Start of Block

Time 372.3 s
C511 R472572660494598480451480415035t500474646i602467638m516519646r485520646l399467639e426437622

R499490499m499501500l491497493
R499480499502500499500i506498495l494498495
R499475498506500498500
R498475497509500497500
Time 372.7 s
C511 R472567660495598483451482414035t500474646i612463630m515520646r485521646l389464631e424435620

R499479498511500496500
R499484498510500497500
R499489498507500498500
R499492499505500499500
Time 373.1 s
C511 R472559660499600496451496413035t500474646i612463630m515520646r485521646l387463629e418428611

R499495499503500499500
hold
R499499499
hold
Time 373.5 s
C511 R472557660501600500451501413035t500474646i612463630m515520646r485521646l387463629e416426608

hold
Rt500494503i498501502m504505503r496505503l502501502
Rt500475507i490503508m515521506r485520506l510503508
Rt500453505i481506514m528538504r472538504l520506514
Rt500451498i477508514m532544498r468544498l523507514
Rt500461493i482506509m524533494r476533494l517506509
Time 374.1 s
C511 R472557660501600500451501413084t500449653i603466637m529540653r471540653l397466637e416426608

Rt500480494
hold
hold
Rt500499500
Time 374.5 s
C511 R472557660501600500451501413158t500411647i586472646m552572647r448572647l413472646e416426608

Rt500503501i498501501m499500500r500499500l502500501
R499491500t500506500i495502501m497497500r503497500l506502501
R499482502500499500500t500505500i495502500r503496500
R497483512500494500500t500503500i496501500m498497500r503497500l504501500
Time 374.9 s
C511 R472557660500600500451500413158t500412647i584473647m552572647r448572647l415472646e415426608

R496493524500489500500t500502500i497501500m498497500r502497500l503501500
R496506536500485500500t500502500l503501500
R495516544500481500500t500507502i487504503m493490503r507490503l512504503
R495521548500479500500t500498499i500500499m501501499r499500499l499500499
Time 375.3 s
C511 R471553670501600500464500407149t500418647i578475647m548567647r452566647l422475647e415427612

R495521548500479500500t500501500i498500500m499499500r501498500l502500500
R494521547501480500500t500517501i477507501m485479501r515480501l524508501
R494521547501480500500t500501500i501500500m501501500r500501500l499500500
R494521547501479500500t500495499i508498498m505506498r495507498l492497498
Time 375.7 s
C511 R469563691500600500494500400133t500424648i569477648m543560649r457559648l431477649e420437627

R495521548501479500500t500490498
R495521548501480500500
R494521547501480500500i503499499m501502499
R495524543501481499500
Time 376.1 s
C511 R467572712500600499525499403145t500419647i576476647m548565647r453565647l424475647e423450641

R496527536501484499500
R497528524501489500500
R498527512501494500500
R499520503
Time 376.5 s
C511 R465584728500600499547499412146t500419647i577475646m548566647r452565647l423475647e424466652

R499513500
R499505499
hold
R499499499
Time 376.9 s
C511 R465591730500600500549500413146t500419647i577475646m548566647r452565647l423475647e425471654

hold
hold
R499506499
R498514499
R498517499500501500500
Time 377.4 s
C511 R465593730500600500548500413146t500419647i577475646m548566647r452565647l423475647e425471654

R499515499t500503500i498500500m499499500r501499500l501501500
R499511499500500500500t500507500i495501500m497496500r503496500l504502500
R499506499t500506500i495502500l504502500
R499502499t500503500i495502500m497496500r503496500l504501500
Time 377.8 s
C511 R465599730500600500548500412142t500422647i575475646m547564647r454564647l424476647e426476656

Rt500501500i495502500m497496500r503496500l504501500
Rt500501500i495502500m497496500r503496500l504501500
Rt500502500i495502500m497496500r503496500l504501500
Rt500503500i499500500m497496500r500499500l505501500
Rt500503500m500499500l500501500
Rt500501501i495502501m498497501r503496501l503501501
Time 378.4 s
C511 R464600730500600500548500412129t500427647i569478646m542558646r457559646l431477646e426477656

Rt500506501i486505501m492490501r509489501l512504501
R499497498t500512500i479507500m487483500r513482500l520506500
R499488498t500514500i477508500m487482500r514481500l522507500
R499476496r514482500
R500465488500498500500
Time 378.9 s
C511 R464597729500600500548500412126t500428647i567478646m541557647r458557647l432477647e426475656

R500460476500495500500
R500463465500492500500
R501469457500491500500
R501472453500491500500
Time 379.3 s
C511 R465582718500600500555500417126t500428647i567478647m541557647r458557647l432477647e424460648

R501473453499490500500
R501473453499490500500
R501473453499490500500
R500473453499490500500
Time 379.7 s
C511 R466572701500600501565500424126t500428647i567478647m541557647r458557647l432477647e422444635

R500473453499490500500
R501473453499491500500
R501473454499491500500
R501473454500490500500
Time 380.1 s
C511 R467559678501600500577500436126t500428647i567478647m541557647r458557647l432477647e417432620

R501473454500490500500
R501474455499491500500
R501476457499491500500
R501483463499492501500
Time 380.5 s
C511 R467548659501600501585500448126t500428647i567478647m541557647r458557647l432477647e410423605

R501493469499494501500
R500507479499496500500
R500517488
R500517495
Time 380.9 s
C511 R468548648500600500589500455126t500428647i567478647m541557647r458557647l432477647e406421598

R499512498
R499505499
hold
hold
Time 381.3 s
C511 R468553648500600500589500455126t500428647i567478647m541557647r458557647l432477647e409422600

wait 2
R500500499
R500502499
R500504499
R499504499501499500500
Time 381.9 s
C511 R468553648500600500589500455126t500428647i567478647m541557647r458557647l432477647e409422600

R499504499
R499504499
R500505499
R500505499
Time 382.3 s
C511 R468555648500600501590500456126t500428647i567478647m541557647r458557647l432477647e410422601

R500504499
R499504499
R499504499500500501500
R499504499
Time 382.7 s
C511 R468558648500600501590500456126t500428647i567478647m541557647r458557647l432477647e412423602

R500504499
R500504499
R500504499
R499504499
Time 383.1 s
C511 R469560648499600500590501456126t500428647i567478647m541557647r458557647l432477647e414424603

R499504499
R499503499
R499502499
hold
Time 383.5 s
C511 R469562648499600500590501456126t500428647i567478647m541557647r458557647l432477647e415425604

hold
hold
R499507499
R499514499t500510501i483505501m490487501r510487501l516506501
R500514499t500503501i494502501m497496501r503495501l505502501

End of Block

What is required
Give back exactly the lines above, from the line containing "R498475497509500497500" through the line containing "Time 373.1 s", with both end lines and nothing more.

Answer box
R498475497509500497500
Time 372.7 s
C511 R472567660495598483451482414035t500474646i612463630m515520646r485521646l389464631e424435620

R499479498511500496500
R499484498510500497500
R499489498507500498500
R499492499505500499500
Time 373.1 s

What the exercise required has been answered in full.